Nanda Chandran wrote:

> I agree with Jaladhar that whatever one may infer from the scriptures
> about castes et al, still there's the reality of what exists and is
> practiced. The caste system of today fits quite well with Jaladhar's
> pattern and not at all with the idealistic interpretation of the
> scriptures. The popular argument is that the current caste system is
> just a recent transformation (not for the better) of the original
> system. Somehow I don't find it convincing that a group of people
> suddenly conspired to take over the society, transformed the existing
> system and successfully brainwashed the people who followed meekly like
> lambs! To substantiate this argument the scriptures are interpreted in a
> idealistic way, saying one who's attained Brahman is a Brahmana. Even
> though there's sufficient evidence in our scriptures to refute this
> claim, I would like to seek the support of an other source - nastika
> literature.

    The current caste system includes  social ills like untouchability.
Are you trying to say that these things existed even in the time of the
Buddha?  These ills are  considered by sociologists to be a spin-off  of
the desire for political power and  dominance of the "upper" caste, rather
than as something which has been practiced from day one.  Besides, the
practice of the sanAtana dharma has not even the remotest connections to
exploitation of one group of people by another.
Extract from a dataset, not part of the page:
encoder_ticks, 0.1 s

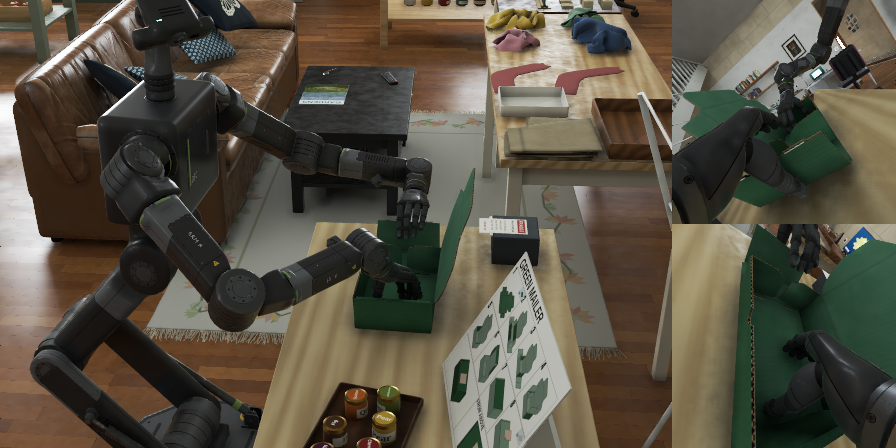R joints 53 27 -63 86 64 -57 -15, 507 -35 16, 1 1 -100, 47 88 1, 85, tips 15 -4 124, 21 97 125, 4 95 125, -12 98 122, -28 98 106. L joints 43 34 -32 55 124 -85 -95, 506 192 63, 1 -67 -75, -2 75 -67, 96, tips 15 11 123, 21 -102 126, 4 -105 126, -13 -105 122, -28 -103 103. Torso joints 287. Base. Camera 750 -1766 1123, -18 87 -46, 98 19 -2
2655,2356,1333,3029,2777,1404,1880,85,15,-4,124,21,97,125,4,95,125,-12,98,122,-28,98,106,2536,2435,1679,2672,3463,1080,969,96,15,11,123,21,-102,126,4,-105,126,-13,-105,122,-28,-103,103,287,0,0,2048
In other words the part of
orthopraxy that has direct bearing to a regions body politik has to arise
with changes in the political system and cannot be independent of it.
Therefore it can be discarded without any loss of "dharmic" activity.   On
the other hand issues like vedadhikAra, brahmanatva, etc., seem to have
nothing whatsoever to do with the politics of an era, and it is reasonable
to assume that they are an important part of dharma and have been so since
quite a long time.

> The oldest known recorded date in the history of the Bharath is the
> death of the Buddha - 483 BC. It's a commonly accepted that the
> Compassionate One was a nastika - one who didn't subscribe to the
> authority of the shruti. So what was the caste system like during his
> day - 2500 years back and a full millennium before Adi Shankara? The
> same as today!

> The last chapter of the Dhammapada, which is widely considered to
> contain the authentic teachings of the Buddha, is called the
> Brahmanavaggo or The Brahmana. When one reads this chapter it's quite
> obvious that the same questions that we're asking today were asked even
> then! The Buddha defines a Brahmana as one who's devoid of all desires
> and fear, who's known the uncreated, whose conduct is impeccable, who
> considers the well being of others above his own etc Though he doesn't
> outright say that a Brahmana cannot obtain the status by birth,
> indirectly he states that neither by the origin of the mother nor by
> lineage nor by jati (yes, this word is used) can one be a Brahmana. It's
> obvious that this was intended to check the authority of the Brahmanas.
> No, my point is not to seek support in the teachings of Gautama
> Siddhartha to justify the ethical interpretation, but to point out that
> the situation was quite the same as today, even 2500 years back. So
> what's to say it wasn't the same always? All said and done the Buddha
> was a nastika, who's definitely opposed to Brahmanic Vedism. It's widely
> acknowledged that though professing to expound the Middle Way, the
> Buddha actually took the extreme stand in some cases, which is just not
> practical and thus eventually sounded the death knell for Buddhism in
> the land of it's origin - encouraging monk hood at any age, no
> deification, no metaphysical speculation, a philosophy with a
> pessimistic view of life (however true it might be!) expounding only
> hard core morals. Will all due respect to the Compassionate One and
> despite acknowledging him as the singular greatest Bharathiya
> philosopher, I would rather side with the *collective* wisdom of seers
> who have taken the opposite stand with respect to the caste system. And
> if truth (OK, practical truth :-) is what finally triumphs, then the
> seers have obviously had the last word.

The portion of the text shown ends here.